After 90 Years, a Menorah That Symbolized Defiance Is Rekindled in Germany


BERLIN — Rachel Posner, a rabbi’s wife in Kiel, Germany, took a photograph in 1931 that she had no idea would one day resonate with people across the world: It was of her family’s Hanukkah menorah, nine candles framed in a window through which a large Nazi banner could be seen hanging across the street.

“‘Death to Judah,’ so the flag says. ‘Judah lives forever,’ so the light answers,” she scribbled defiantly on the back of the photograph.

Now, 90 years since her family fled Germany with the menorah, it has returned, along with her descendants, to be lit for the first time in the country since the family escaped.

“It was a complicated decision, to come here. I had mixed feelings about going to Germany,” said Nava Gilo, Ms. Posner’s granddaughter.

She and her brother brought the menorah with them from Israel, where the family has made a home since fleeing Germany in 1933, before the country was established. They had never been to Germany and said they never had a desire to go to the place where their relatives had been persecuted or had died in the Holocaust.

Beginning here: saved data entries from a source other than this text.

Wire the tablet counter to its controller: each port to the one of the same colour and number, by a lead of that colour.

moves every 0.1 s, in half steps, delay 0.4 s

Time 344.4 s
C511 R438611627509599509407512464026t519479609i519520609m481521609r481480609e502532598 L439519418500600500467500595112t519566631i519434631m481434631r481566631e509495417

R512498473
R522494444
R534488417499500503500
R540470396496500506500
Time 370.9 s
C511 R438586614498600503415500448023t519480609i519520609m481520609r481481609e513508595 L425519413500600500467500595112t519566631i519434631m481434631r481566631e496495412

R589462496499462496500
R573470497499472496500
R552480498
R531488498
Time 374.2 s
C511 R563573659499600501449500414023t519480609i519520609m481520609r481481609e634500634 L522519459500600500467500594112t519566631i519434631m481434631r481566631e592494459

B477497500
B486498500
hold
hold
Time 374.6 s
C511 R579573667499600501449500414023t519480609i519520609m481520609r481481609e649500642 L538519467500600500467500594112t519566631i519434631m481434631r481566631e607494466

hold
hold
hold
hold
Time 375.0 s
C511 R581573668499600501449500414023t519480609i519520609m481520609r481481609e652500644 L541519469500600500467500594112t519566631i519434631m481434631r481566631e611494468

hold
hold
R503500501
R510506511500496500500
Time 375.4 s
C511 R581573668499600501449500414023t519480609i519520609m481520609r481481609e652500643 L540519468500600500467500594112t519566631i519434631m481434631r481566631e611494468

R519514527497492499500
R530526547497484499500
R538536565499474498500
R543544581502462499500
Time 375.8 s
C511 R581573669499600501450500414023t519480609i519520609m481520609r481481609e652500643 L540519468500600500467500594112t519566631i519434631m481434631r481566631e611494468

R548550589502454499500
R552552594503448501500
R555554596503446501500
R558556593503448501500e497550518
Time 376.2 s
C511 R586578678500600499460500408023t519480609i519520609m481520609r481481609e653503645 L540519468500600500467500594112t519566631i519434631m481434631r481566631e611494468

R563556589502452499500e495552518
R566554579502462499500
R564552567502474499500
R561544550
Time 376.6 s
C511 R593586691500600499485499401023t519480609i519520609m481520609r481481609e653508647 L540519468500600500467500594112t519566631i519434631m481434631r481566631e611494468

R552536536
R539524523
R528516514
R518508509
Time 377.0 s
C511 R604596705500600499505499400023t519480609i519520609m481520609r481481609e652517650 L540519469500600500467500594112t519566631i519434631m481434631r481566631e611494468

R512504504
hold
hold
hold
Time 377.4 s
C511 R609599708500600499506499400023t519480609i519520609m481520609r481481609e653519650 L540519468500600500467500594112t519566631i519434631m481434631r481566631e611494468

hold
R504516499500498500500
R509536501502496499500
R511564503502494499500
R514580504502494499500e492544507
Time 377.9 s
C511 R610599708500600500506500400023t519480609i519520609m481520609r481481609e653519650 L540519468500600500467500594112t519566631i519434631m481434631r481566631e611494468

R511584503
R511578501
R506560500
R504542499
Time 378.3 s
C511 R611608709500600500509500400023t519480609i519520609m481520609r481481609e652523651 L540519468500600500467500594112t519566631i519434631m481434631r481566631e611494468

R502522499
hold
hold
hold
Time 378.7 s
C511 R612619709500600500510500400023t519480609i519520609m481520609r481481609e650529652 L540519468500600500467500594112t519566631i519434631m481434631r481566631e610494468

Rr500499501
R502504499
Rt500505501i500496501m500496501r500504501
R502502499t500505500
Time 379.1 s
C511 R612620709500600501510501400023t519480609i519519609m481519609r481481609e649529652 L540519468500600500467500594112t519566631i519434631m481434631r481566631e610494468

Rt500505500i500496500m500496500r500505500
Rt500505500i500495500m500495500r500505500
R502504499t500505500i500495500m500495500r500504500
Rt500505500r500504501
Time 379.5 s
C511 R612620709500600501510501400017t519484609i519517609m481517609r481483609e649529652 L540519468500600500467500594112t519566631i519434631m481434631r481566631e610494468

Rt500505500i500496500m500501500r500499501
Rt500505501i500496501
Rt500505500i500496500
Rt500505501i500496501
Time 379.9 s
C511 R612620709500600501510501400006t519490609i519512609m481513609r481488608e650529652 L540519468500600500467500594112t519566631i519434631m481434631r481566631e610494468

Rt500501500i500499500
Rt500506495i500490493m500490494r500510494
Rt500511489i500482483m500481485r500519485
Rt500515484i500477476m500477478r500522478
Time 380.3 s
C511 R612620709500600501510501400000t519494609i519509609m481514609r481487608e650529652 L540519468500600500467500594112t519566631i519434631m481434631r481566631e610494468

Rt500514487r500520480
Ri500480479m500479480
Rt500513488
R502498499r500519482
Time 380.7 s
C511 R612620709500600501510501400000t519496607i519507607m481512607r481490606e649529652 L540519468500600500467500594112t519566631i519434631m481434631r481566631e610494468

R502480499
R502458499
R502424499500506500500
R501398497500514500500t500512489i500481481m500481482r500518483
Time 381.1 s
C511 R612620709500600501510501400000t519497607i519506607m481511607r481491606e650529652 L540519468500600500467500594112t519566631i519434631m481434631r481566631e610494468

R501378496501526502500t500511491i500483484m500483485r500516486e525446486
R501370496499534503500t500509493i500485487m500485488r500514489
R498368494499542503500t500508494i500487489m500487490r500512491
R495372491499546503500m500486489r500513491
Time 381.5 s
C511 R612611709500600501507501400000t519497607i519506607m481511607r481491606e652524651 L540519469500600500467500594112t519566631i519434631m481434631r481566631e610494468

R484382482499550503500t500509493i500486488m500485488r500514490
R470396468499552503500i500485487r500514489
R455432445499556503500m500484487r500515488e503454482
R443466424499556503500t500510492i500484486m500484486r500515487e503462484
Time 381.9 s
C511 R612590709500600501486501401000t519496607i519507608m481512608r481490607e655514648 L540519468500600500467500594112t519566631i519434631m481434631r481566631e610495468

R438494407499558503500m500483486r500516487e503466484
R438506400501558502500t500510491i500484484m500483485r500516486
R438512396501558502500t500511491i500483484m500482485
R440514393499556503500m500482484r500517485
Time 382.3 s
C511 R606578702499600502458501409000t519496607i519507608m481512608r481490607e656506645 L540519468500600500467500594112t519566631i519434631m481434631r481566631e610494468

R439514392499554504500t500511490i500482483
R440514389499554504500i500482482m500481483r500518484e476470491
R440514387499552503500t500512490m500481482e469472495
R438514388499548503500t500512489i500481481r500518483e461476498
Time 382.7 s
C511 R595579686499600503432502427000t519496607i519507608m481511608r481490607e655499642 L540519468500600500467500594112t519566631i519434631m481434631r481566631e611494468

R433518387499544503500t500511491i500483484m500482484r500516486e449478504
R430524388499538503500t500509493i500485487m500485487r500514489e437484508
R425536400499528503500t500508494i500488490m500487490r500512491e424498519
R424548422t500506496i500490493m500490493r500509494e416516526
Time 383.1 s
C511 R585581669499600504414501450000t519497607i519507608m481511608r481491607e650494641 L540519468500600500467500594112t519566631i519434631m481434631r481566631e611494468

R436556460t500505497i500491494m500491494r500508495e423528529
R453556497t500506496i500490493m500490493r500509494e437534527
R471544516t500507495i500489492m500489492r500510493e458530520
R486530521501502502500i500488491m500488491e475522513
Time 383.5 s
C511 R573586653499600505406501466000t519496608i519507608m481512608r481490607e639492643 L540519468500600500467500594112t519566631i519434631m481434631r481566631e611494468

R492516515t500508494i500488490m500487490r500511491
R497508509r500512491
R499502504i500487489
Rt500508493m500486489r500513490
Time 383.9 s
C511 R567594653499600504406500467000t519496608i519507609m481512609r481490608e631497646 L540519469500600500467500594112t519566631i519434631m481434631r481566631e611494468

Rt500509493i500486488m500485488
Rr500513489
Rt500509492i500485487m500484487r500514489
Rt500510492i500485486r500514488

Ms. Gilo said that changed for her earlier this year after the mayor of the Posner family’s former hometown, Kiel, wrote to them. He invited them to visit an exhibition about their family’s history — and their iconic photo.

The Posner descendants decided not just to come to Germany, but to bring the menorah with them.

For most of the year, the menorah is exhibited at the Yad Vashem museum in Jerusalem. The family donated it on the condition that it could reclaim the heirloom every Hanukkah.

Its visit to Germany this year, organized by the German Friends of Yad Vashem, began with a trip to Kiel and ended on Monday, the second night of Hanukkah, with the lighting of the menorah on a window sill at Berlin’s grand Bellevue Palace, the official residence of the German president.

“We are experiencing the wonderful gift of reconciliation,” said the president, Frank-Walter Steinmeier, at the start of the ceremony. “And today, we see that 90 years after this menorah was last lit in Germany, there is once again a daily Jewish life here.”

He lit the candles alongside Ms. Gilo’s brother, Yehuda Mansbach, who sang the blessings over the candles.

Ms. Gilo said she believed their grandmother understood the power of the photo of the family menorah, but could never have foreseen just how much it would resonate.

The picture was one of 17 photos the rabbi’s wife sent to Germany in 1974, when the Kiel museum put out a call for photographs of Jewish life. Yet it was only two decades later, Ms. Gilo said, that the image began to spread.

Ms. Gilo thought her grandmother, who died in 1982, would be amazed to know they would one day return to Germany with the menorah because of her photograph.

“I don’t think she ever would believe we would be doing this,” she said. “The photo of the menorah is so famous now, and I don’t think she could have ever imagined it would be like this.”

Before lighting the menorah in Berlin, the family displayed its heirloom in Kiel, which is currently offering an exhibition about Jewish life in the city through the story of the Posners.

Despite her hesitancy about coming to the place her grandparents fled, Ms. Gilo said the experience was heartening.

“I especially liked our visits with some schoolchildren in Kiel — so many of them were immigrants, from so many countries,” she said. “And all of them had questions about the photograph. All of them were interested in learning about it.”

The menorah is being used as part of a campaign by the German Friends of Yad Vashem, entitled “Show Light.”

The promoters aim to raise awareness against hate, particularly antisemitism. In his speech, Mr. Steinmeier said he was especially disturbed to see antisemitism and anti-Jewish conspiracy theories again in Germany “in the middle of our society.”

Although Germany is having a reckoning with its Nazi past and the Holocaust, like many other countries, including the United States, it has seen a rise in antisemitic hate crimes in recent years. In 2019, a gunman made a failed attempt to attack a synagogue in the German city of Halle.

Ms. Gilo said the message of her family’s visit to Germany was “to work against hate.”

“We all have to bring the light,” she said. “Everyone has to try to be brave — like my grandmother.”